Dirk Gordon must be stopped before matters got out of hand.
When he finally picked up the candle to light his steps to his bedchamber, he was thinking that it was more than time he made himself known to his neighbor, and he was willing to wager that Daroch had returned from his jaunt to Aboyne.
Caitlin thunked the teapot on the table and rattled the teacups. Daroch was absently picking at a dish of shortbread and gave no sign that he was aware of her displeasure.

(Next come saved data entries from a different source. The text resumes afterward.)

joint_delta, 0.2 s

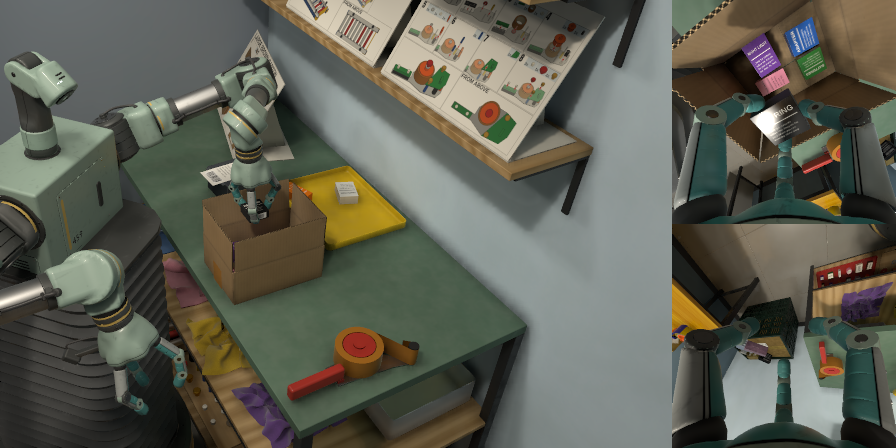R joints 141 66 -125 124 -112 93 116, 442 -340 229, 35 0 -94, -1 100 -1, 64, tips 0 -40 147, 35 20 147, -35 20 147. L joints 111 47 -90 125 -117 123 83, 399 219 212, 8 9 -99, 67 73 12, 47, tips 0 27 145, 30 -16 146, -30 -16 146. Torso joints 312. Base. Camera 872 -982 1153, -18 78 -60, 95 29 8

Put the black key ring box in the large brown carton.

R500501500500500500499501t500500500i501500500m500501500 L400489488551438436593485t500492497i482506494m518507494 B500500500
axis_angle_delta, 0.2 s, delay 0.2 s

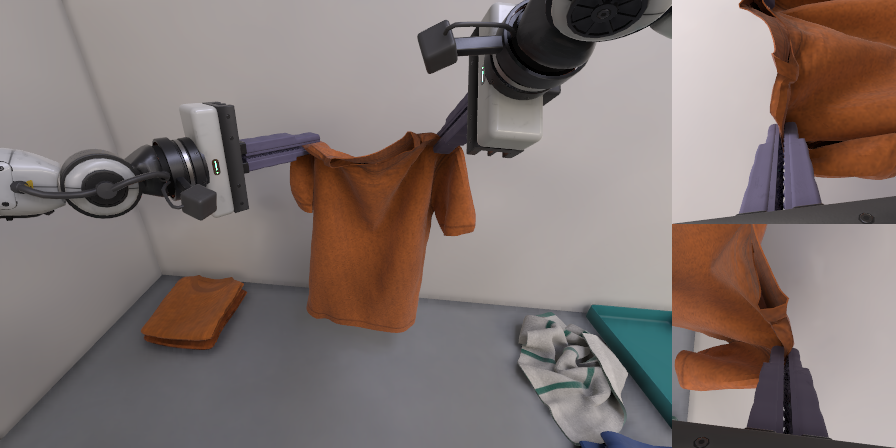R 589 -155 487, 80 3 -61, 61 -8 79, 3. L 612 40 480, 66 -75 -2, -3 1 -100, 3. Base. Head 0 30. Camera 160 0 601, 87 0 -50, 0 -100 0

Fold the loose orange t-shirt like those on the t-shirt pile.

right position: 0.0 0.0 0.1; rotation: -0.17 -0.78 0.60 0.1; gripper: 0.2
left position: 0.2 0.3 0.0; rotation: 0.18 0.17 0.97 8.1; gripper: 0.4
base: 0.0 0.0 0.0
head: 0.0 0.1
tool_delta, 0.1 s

Finally coming to himself, he said, “She refused to see me. I could hear her at the piano, but the maid said that Miss Fiona was not at home. Now why would she do such a thing?”
“You tell me.” Caitlin’s tone was decidedly unsympathetic. Seating herself, she studiously poured from a silver teapot.
Daroch accepted the cup and saucer from her hand, and threw her one of his coaxing grins. “I prefer strong tea. I don’t suppose there’s a wee dram to go in it?”
“I’m clean out of wee drams. Have another shortbread.”
“What? Oh, thank you.” It was beginning to register that he was no more in favor with Caitlin than he was with Fiona. Setting down his cup and saucer, he said, “Stop playing cat and mouse with me, Caitlin. Out with it. What have I done to annoy you?”
Caitlin looked him over as though he were a dead roach she had found under the last shortbread on her plate. “Mollie Fletcher,” she said simply, succinctly, and with undisguised feminine scorn.
Daroch had the grace to blush. Quickly rallying, he said fiercely, “Mollie Fletcher can mean nothing to you! Besides, gently bred girls should know nothing of such things, let alone mention them.”
“Ah, but you see, I am not gently bred, and”—she broke off a piece of shortbread and nibbled daintily—“and though Fiona most certainly is, I don’t think she sets much store by these fusty old precepts.”
At the mention of Fiona’s name, Daroch visibly started and made to push back his chair. Bocain, who was keeping a watchful eye on things from her favorite spot on the hearth, rose slowly to her feet. Her lip was curled, and the sound that issued from her throat resembled distant thunder.
“Don’t make any sudden moves,” advised Caitlin conversationally, “or you may find yourself without a finger, if not a hand. Good girl, Bocain. Down!” She smiled her approval.
When Daroch sank back in his chair, the deerhound resumed her former languorous pose. “That dog is a menace,” he said indignantly. “Why you allow her in the house, I shall never understand.”
“She’s a pet, that’s why.”
“Bah!”
Caitlin’s eyes twinkled. She and Daroch had had this argument before.
He was Master of the Deeside Hunt. His foxhounds—vicious unpredictable creatures in Caitlin’s opinion—were kept under lock and key.
His hunting dogs were work dogs. The notion that someone might wish to keep a dog as a pet was foreign to Daroch, nor did he approve of it.
“Look here,” he said, “you’re not telling me that Fiona knows anything about Mollie?”
“I don’t see how she can not know. Glenshiel loses no opportunity in blackening your character.
Somehow, he got wind of your little ladybird”—she spoke the last word with relish—“and regaled us with the juicy details over the dinner table.” That wasn’t quite true.
It was MacGregor who had given Caitlin the juicy details the night they had stopped in at The Fair Maid.
Her grandfather had alluded to Daroch’s absence in broad hints.
No fools the ladies, they had taken his point.
“But…” Daroch combed his fingers through his hair. “But…that means nothing at all, not to men of the world, and what’s more, your grandfather knows it. From what I’ve heard, he was no saint in his youth.”